Even now, as I’ve evolved from ashy to nasty to classy enough to shop at Whole Foods instead of going there only for the free samples, I’m the sole person in my immediate family to experience such a change. This makes my new status even more surreal, as if I’m getting Punk’d, which is not an uncommon feeling among black people who’ve undergone similar financial changes.
Hundreds of years of structural and intentional anti-black bias have left us with a race-based financial dichotomy so stark that the racial wealth gap looks like a typo. For every $100 in white family wealth, for instance, black families hold just $5.04. (Those four cents feel insulting. We couldn’t even get a full nickel?)
In this context, success feels fake. And also tenuous, because it’s often accompanied by an expectation that you have to assist friends and family who are less fortunate.
There are few things I’ve done that have made me as hyper-cognizant of my blackness than the entire home-buying process. I went in with trepidation, knowing the history of homeownership-while-black and the obstacles America places in your way. I predicted that my relatively nontraditional means of income would be an issue, and it was. I wondered if my type of work—which often involves me saying things many white people find uncomfortable and insulting—would be an issue.
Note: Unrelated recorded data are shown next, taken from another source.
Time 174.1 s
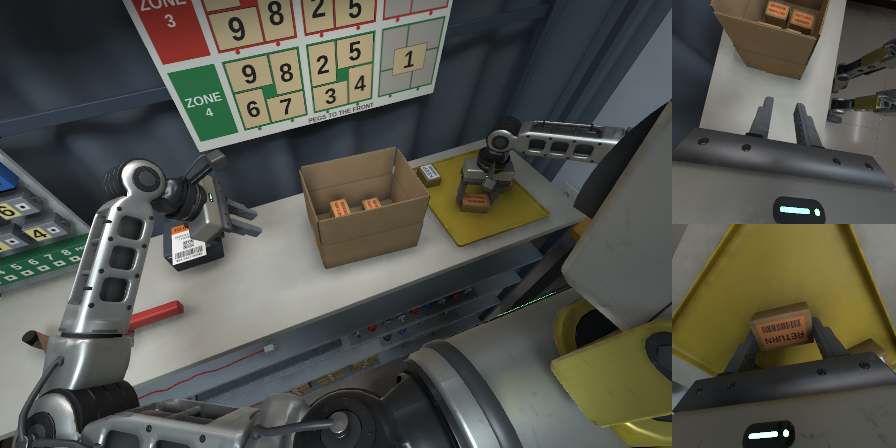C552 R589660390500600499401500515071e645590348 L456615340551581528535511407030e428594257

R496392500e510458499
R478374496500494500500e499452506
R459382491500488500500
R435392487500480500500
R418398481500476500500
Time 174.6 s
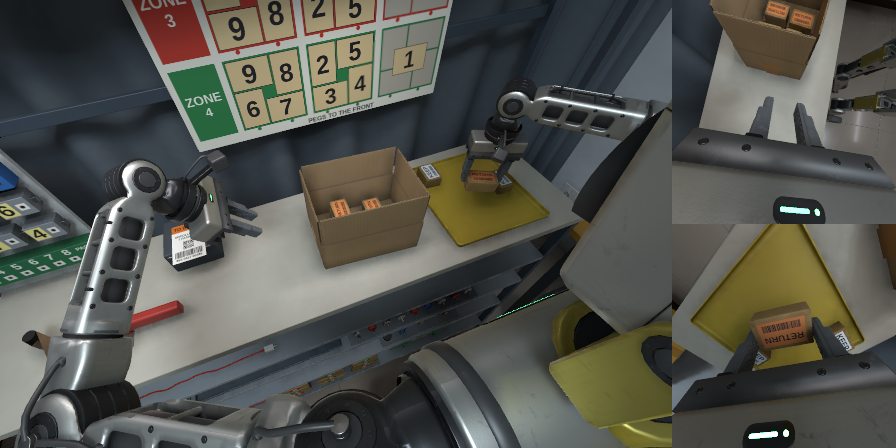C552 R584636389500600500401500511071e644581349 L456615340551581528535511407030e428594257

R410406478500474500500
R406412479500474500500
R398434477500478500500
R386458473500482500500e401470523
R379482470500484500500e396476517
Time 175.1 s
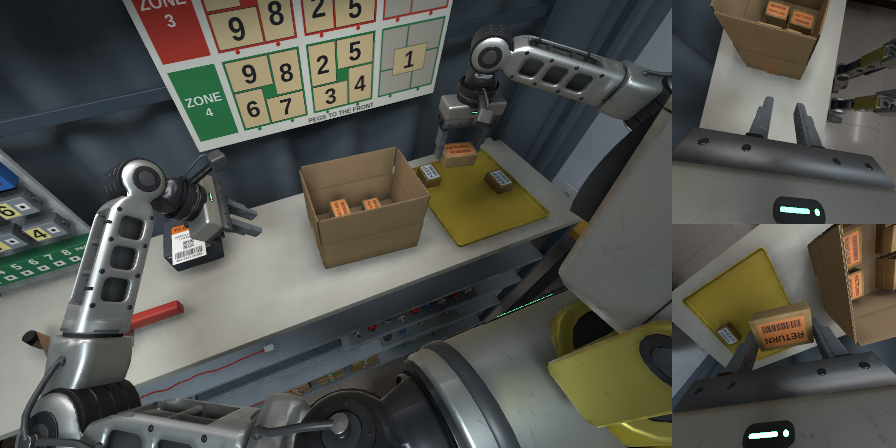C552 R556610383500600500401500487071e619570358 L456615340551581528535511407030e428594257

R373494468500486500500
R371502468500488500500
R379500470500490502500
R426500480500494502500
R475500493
And I watched and waited and cringed and winced as these collections of white people—the real estate company, the mortgage company, the settlement people, the bank—went through my records like a butcher inspecting and vetting a porterhouse steak.
My story—this story—had a good ending. After being denied by the bank he usually works with, my mortgage consultant told me about another consultant who worked with a bank that might be able to do my loan. He passed me on to them and it worked. We were even able to meet our original closing date. We moved into our house last weekend. I am writing this, in fact, while sitting at a countertop in my new kitchen.
This is a good thing. But sometimes, existing-while-black means that even sometimes good things come attached with sour aftertastes. I check every box that you’re supposed to be able to check. I have a generous and steady income, plus multiple revenue sources to supplement it. I have a sizable amount of money in savings. I have money in escrow, and I don’t even know what the fuck escrow means. I am married to an entrepreneur with an advanced degree. We have one child. And none of this mattered.
Or, better yet, none of this mattered enough to negate that one other thing. It wasn’t enough for them to trust me. And If I didn’t get lucky—if I didn’t happen to work with a mortgage consultant who happened to be kind enough to connect me to someone who might be able to do my deal—you wouldn’t be reading about this, because I’d still be too sore about my loan falling through to write about it.